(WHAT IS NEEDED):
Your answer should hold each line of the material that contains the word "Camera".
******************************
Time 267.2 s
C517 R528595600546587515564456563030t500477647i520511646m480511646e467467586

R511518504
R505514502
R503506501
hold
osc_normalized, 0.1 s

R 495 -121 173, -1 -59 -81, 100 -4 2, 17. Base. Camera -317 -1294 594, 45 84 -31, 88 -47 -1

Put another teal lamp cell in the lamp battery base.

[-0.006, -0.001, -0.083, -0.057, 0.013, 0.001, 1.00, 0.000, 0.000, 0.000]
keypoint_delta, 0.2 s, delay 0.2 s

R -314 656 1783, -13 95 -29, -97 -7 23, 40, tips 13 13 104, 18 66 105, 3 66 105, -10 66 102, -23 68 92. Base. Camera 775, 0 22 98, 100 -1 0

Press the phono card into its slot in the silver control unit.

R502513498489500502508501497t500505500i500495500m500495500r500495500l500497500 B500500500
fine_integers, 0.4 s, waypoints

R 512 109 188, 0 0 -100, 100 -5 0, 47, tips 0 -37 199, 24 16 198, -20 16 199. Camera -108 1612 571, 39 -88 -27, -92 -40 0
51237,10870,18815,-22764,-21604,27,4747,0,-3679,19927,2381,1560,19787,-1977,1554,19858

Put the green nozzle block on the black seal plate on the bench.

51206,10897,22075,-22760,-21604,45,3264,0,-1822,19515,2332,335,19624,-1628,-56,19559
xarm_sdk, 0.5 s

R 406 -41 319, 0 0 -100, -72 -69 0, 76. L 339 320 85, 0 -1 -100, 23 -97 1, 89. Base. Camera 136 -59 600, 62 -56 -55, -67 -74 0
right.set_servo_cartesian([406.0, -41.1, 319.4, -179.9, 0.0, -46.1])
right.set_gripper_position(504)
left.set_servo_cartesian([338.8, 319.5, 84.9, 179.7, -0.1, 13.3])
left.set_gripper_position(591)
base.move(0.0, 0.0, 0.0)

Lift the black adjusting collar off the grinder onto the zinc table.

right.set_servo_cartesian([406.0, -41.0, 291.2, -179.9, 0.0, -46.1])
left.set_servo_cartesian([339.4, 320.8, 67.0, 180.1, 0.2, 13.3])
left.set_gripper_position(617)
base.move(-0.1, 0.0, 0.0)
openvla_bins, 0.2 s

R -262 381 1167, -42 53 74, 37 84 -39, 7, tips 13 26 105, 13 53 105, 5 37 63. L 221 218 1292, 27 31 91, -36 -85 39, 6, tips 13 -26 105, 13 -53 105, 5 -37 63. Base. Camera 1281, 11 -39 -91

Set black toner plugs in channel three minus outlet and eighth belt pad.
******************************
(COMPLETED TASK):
R 495 -121 173, -1 -59 -81, 100 -4 2, 17. Base. Camera -317 -1294 594, 45 84 -31, 88 -47 -1
R -314 656 1783, -13 95 -29, -97 -7 23, 40, tips 13 13 104, 18 66 105, 3 66 105, -10 66 102, -23 68 92. Base. Camera 775, 0 22 98, 100 -1 0
R 512 109 188, 0 0 -100, 100 -5 0, 47, tips 0 -37 199, 24 16 198, -20 16 199. Camera -108 1612 571, 39 -88 -27, -92 -40 0
R 406 -41 319, 0 0 -100, -72 -69 0, 76. L 339 320 85, 0 -1 -100, 23 -97 1, 89. Base. Camera 136 -59 600, 62 -56 -55, -67 -74 0
R -262 381 1167, -42 53 74, 37 84 -39, 7, tips 13 26 105, 13 53 105, 5 37 63. L 221 218 1292, 27 31 91, -36 -85 39, 6, tips 13 -26 105, 13 -53 105, 5 -37 63. Base. Camera 1281, 11 -39 -91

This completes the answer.